Seeing the common thread that runs through all human life, how different cultures in the past responded to threats that are totally different from the ones we face today and yet somehow almost exactly the same.
Understanding that people built everything we have today from nothing—full cities, with roads and plumbing and electricity, all from the ground up. We can’t even conceive of it now. What would we do if we had to start from scratch?
It should be fascinating to think about this, but most people have no conception of just how cool the study of history can actually be. The past seems so dead and boring. It has the potential to be vibrant and innovative and novel and exotic. Yet what do we think of when we think of ‘history’? Stones with people’s names etched on the front of them, lifeless replicas in museums, our ninth grade history class where we memorized names and dates, mundane sequences of events with no real explanation as to why we should care.
Sure, when you visit a historical site, those crumbling statues and buildings and old monuments all look pretty dead. The color has been washed off of them, the entire context in which they were built is gone, replaced with long lines of tourists absently walking around and taking photos. But what if you imagined what those things looked like in their prime?
I’m realizing this now, but I’ve been guilty of being ‘bored’ by history my entire life. The way history is taught is just dull.
You ever read a book about history? Most of them manage to be written in the most boring, tedious way possible.
I’m not knocking historians. They do awesome work. However, most of them are scholars, not writers. They are held to a certain ‘standard’ by their profession, and, to a certain extent, they find it difficult to ‘dumb down’ their writing so that it can be relatable (and comprehensible) to the common reader.

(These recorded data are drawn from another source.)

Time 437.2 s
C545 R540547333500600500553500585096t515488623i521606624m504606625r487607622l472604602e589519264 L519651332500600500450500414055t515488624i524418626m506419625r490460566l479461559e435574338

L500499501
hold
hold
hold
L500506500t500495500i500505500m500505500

The result is that history becomes this impenetrable discipline, in which every text requires prerequisite knowledge that you just don’t have.
And it seems so overwhelming, too, as an adult trying to gain an understanding of the past. Where do you start? At the beginning? That seems so alien. Plus, who says what the ‘beginning’ really is?

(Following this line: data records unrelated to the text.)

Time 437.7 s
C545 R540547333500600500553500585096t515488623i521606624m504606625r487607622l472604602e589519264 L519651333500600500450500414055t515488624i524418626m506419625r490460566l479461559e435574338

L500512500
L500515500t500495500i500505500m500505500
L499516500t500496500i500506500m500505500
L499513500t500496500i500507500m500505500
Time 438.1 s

I guess history is ‘boring’ because of its scale. It’s so big, the average poorly-educated person trembles at the face of it. Plus, there’s such a fear of getting things wrong, laymen hesitate to speak publicly about it.
There are exceptions to this. Popular nonfiction writers who write books that are engaging to read, YouTubers who distill thought-provoking historical stories into fun, twenty-minute videos.
Let’s keep the trend going. Stop taking everything so seriously. It’s time to make history fun (again).